Physical characteristics
- • location: Upper Kama Upland
- Mouth: Kama
- • coordinates: 60°11′55″N 55°10′08″E﻿ / ﻿60.19861°N 55.16889°E
- Length: 267 km (166 mi)
- Basin size: 10,300 km^{2} (4,000 sq mi)

Basin features
- Progression: Kama→ Volga→ Caspian Sea

= Kosa (river) =

River in Perm Krai, Russia

The Kosa (Коса, Komi: Кöсва) is a river in Perm Krai, Russia, a right tributary of the Kama. The river is 267 km long and has a basin of 10300 km2. The Kosa freezes up in late October or November and stays icebound until April or early May.

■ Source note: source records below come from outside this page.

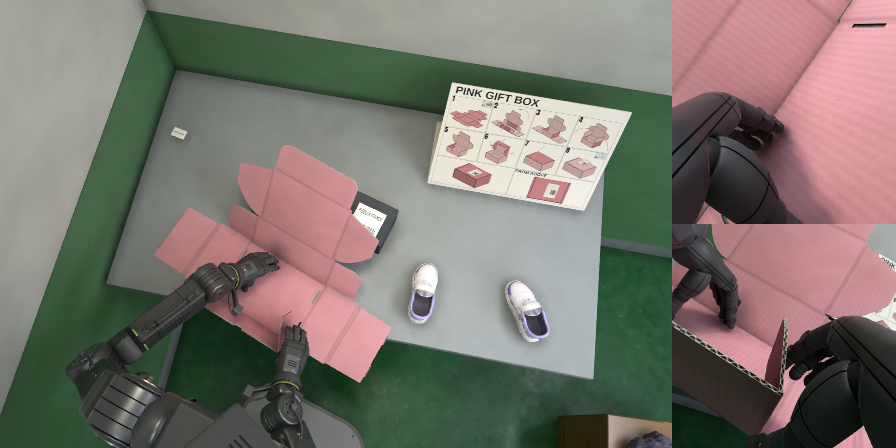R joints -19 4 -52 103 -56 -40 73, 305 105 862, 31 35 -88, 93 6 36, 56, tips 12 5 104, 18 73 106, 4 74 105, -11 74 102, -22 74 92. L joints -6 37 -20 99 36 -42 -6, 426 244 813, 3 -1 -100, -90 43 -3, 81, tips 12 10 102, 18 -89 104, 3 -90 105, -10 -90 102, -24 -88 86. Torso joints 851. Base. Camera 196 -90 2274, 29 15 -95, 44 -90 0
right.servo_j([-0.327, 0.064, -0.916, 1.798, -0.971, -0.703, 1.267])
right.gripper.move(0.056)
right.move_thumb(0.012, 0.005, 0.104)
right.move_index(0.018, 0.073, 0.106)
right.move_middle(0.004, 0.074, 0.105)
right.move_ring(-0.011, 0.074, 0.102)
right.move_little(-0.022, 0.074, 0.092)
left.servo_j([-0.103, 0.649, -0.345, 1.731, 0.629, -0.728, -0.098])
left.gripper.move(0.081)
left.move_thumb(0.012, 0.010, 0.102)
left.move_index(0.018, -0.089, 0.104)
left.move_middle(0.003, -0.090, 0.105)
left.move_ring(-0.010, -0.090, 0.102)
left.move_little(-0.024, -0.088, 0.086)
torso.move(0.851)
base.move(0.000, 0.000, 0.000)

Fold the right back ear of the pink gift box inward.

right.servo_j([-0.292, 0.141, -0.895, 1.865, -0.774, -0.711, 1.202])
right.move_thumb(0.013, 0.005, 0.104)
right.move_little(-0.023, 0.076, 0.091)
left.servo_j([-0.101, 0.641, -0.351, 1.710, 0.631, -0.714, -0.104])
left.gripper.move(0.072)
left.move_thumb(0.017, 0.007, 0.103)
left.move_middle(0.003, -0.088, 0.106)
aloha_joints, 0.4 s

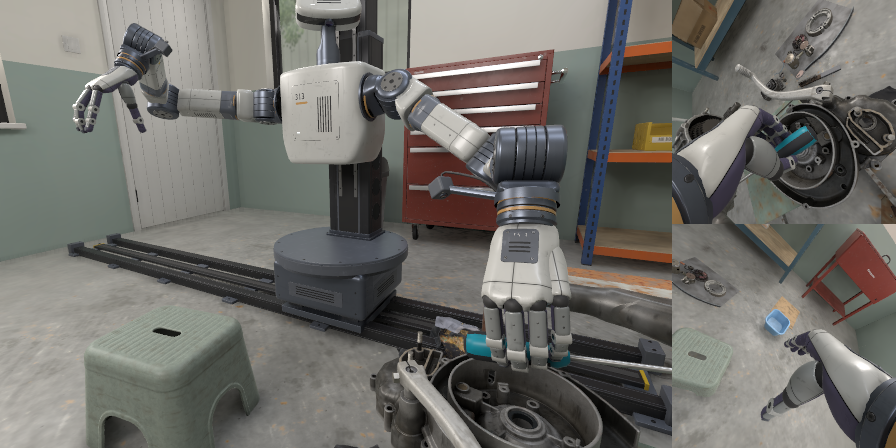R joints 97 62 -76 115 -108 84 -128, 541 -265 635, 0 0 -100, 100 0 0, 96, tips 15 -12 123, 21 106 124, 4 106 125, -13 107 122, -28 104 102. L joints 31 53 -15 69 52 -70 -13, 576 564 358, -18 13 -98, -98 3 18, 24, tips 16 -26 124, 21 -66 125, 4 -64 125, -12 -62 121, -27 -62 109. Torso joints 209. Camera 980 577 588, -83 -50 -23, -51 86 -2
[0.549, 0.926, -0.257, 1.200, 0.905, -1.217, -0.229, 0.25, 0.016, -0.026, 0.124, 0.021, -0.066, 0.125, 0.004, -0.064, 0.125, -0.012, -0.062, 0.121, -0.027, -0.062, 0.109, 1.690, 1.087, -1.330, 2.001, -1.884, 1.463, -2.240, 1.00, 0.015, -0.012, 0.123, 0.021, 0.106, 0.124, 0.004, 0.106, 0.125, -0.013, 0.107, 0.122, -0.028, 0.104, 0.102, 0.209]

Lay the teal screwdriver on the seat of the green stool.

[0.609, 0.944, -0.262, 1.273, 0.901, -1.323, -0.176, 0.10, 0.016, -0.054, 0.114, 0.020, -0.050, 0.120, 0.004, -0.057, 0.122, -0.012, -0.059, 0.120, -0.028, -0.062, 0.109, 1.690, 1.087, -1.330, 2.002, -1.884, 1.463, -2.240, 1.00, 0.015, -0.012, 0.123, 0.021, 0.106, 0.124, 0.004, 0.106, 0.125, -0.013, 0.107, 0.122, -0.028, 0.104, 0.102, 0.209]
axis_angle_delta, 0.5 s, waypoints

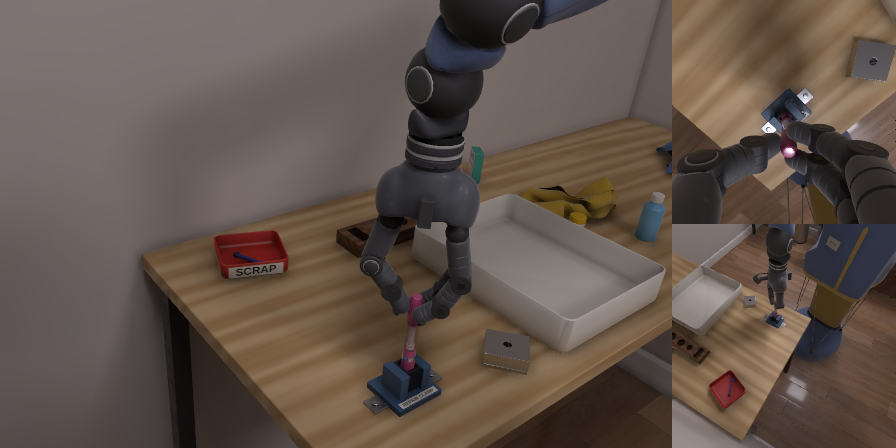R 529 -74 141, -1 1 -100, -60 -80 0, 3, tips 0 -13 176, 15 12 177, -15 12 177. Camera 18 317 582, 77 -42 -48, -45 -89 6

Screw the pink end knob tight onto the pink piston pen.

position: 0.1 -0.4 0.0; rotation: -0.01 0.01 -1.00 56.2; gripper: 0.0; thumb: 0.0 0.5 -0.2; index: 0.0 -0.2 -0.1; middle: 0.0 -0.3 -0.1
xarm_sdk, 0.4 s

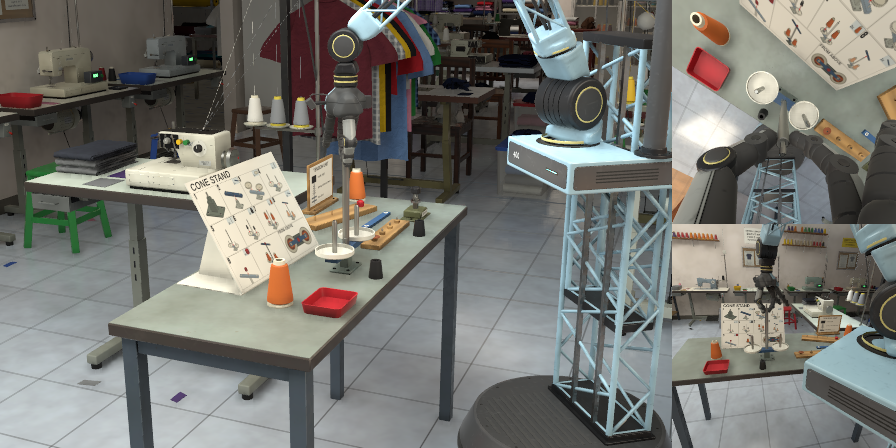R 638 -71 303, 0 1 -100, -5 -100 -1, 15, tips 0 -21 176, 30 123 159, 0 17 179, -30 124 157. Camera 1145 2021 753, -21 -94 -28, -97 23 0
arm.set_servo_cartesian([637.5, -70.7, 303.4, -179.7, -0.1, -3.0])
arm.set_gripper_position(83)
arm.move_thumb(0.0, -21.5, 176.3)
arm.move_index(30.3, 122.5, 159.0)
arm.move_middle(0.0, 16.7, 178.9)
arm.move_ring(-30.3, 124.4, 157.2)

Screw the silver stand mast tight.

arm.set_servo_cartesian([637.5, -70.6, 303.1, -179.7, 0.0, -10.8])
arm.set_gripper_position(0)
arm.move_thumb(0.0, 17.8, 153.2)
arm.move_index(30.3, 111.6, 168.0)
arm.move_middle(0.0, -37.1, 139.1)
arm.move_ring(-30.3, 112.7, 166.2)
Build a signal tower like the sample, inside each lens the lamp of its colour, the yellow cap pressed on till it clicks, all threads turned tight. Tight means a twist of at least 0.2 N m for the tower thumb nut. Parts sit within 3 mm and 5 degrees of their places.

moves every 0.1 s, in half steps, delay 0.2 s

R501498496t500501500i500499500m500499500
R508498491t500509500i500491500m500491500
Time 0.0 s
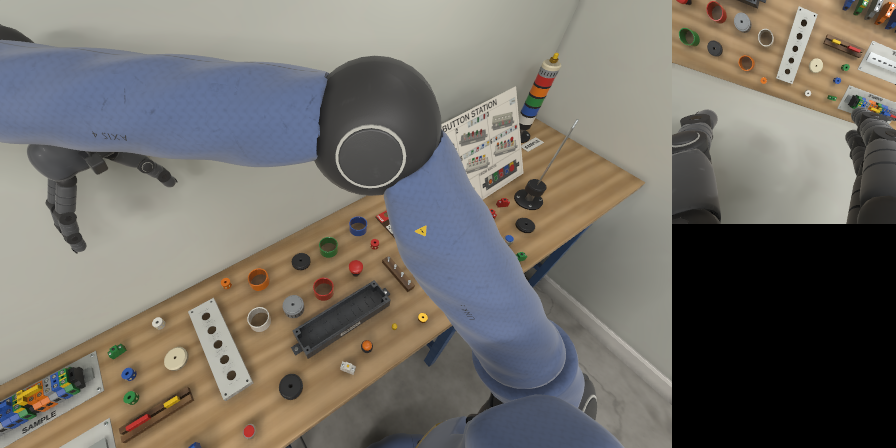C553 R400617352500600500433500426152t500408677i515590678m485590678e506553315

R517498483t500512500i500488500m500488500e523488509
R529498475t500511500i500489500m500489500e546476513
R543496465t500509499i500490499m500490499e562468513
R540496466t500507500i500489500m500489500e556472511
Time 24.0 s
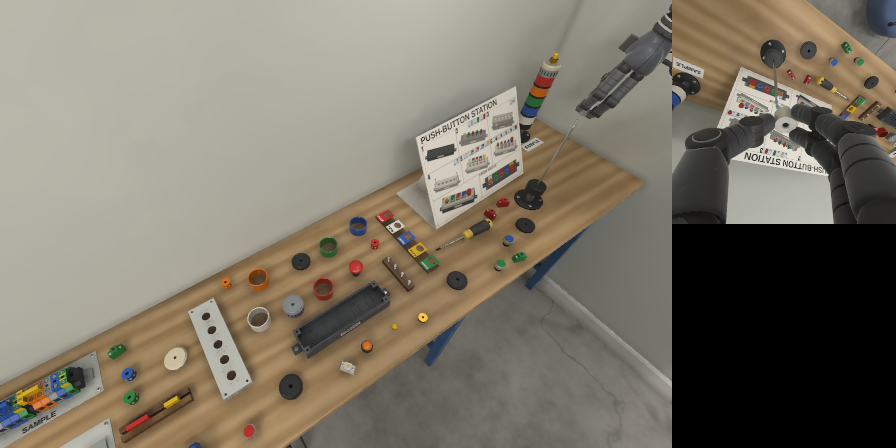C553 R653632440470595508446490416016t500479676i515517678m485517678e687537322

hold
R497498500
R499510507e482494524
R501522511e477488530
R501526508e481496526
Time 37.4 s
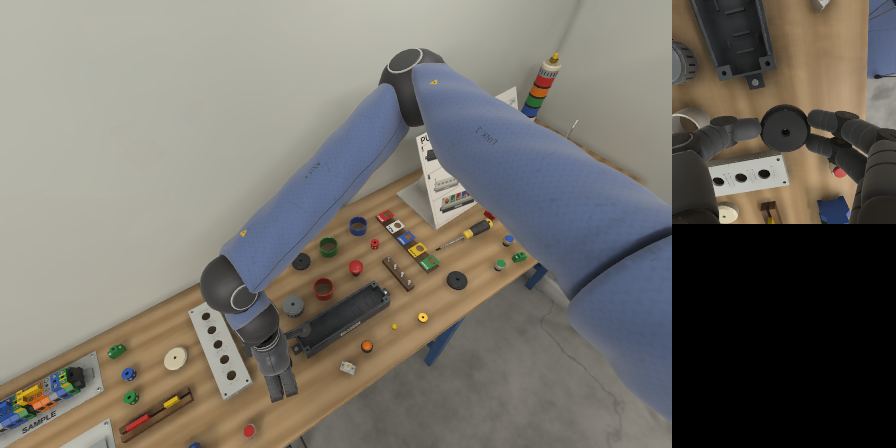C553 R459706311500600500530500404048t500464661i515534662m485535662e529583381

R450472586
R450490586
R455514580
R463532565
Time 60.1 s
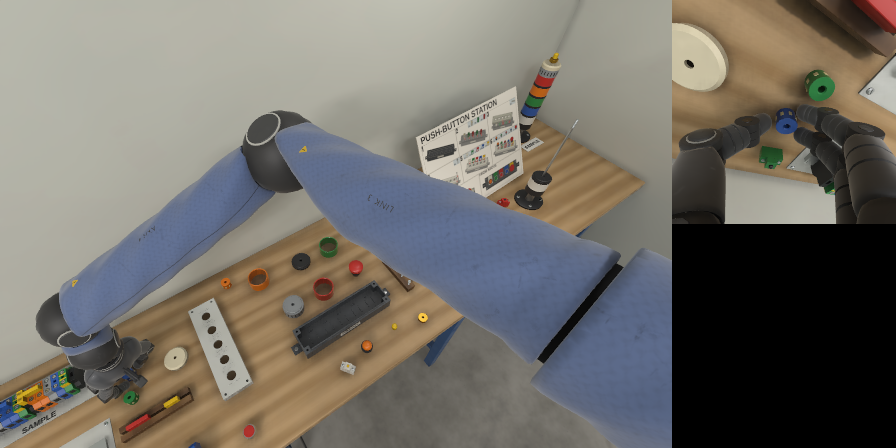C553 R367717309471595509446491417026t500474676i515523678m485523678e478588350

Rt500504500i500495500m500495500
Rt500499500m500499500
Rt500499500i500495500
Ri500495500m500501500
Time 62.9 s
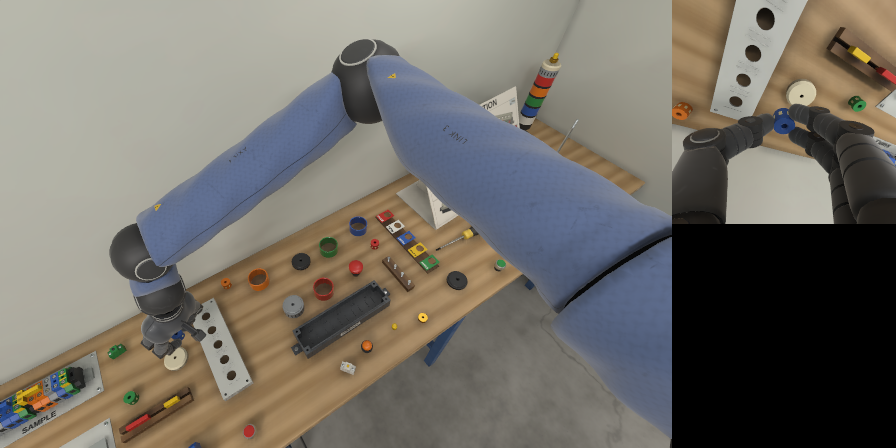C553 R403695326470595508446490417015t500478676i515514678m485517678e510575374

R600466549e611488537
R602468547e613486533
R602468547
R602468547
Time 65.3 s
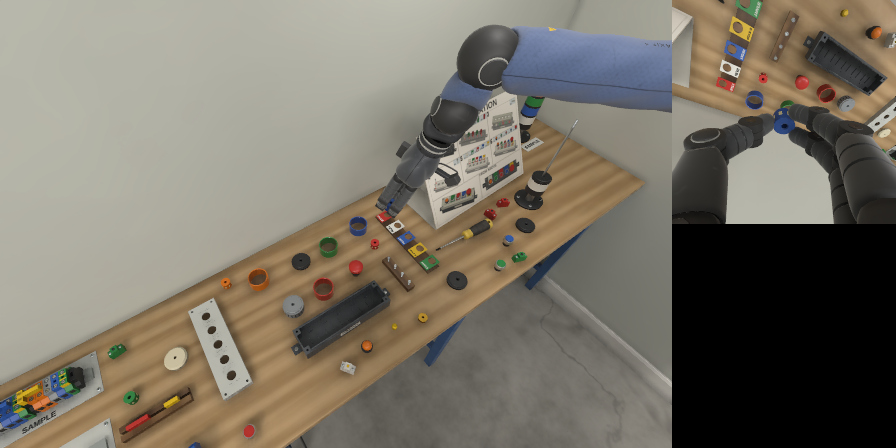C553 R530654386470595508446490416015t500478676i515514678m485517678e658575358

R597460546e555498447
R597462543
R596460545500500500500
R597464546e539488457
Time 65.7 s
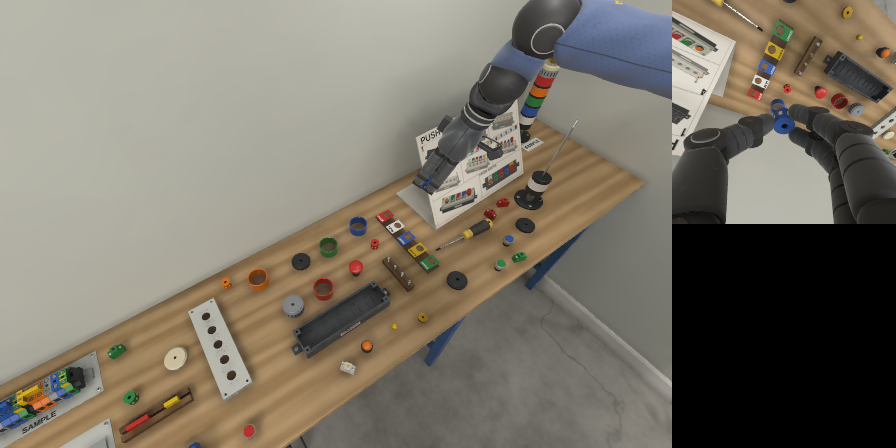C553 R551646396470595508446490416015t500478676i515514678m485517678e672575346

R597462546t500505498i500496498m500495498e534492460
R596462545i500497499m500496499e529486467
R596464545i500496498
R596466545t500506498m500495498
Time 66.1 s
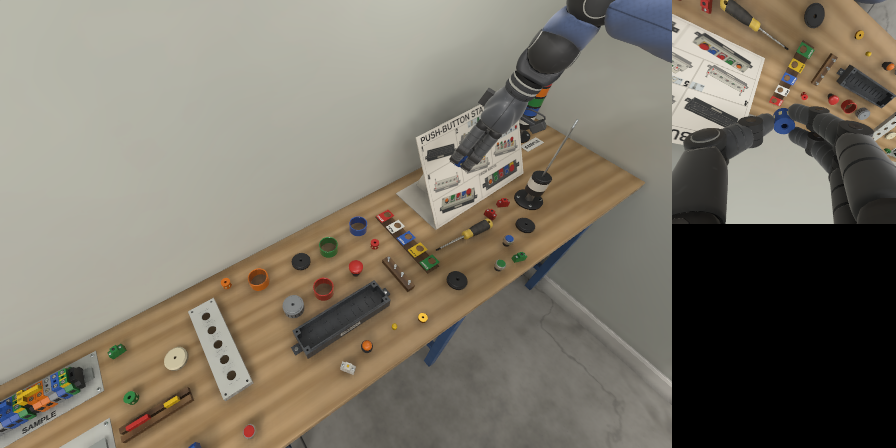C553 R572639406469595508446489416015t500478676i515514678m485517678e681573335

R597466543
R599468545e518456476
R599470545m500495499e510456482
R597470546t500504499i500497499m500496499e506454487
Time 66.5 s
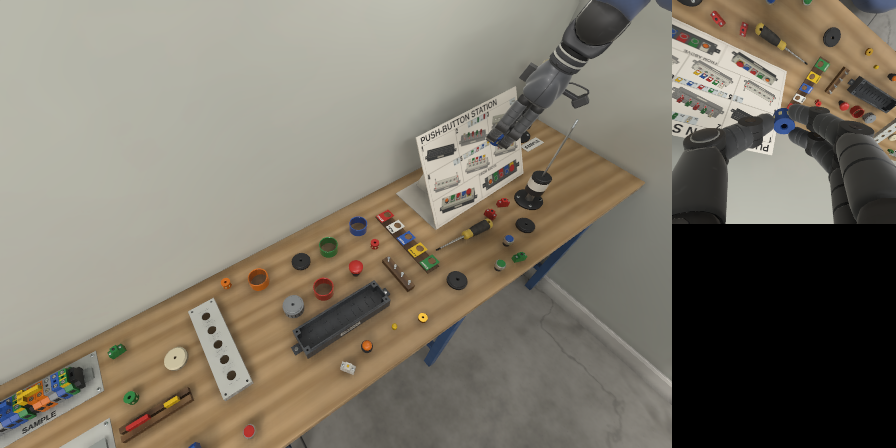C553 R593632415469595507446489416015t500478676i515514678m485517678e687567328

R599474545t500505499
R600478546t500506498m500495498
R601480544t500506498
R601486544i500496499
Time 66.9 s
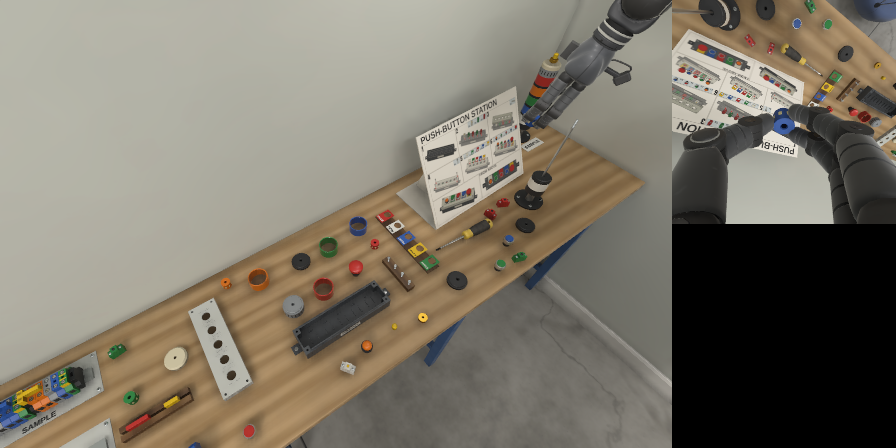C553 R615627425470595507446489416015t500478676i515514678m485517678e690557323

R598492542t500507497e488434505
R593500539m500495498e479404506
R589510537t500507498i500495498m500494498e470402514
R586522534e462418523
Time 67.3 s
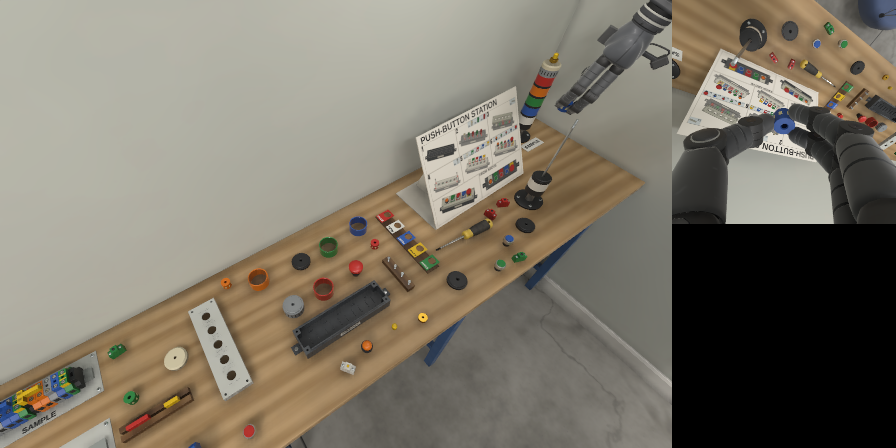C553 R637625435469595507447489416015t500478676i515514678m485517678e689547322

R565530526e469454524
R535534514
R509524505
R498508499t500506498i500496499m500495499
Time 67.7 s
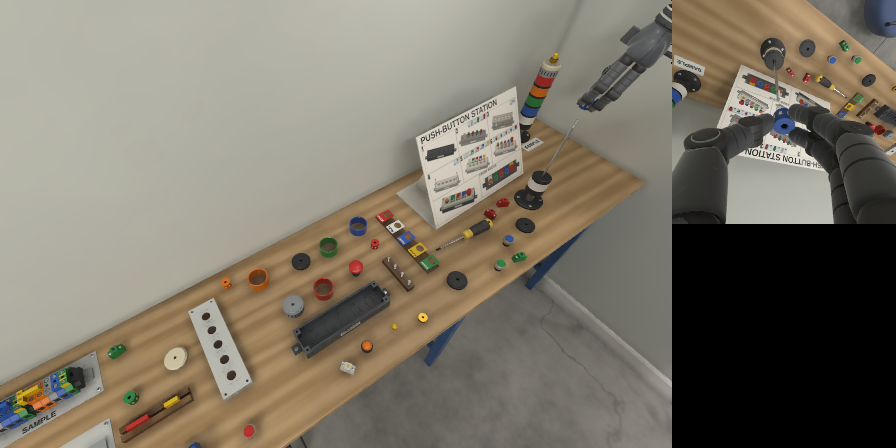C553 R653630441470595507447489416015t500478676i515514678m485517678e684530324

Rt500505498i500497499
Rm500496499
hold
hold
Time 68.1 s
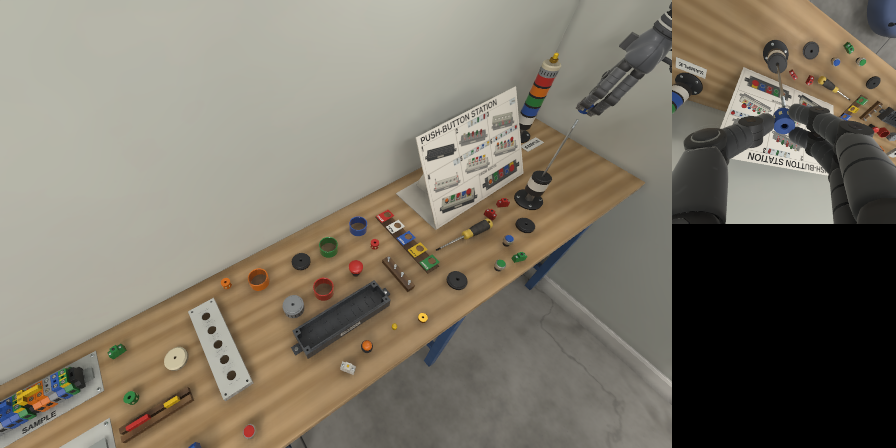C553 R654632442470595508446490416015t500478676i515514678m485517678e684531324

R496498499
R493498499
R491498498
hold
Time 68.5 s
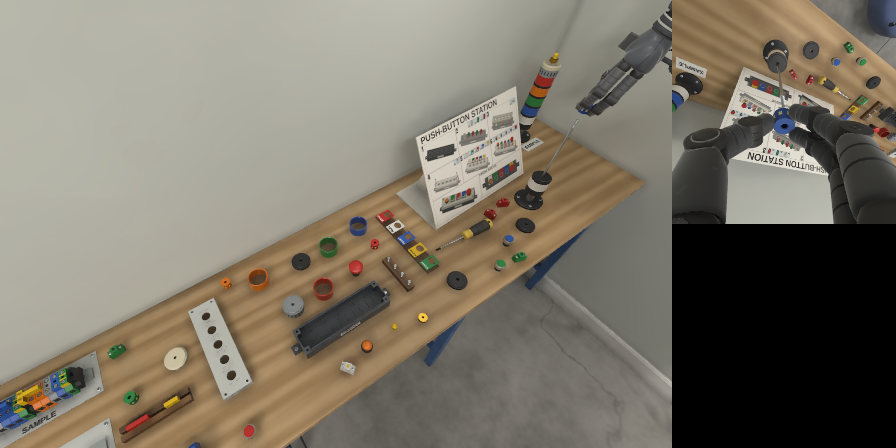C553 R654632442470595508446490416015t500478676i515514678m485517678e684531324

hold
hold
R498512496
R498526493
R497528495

It starts in the extreme south of Kosinsky District and flows north. The mouth of the river is near the village of Ust-Kosa. Banks are lowland. There are swamp Ydzhidnyur in the basin of the Kosa.

Main tributaries:
- Left: Yancher, Sepol, Onolva, Lolog, Odan, Sym
- Right: Yum, Lopva, Lopan, Lolym, Siya, Bulach.

== Etymology ==
The name of the river is composed of the Komi-Permyak words ‘kös’ (dry) and ‘va’ (water), that can be translated as ‘dry water’. Komi-Permyak people call the river ‘Kösva’.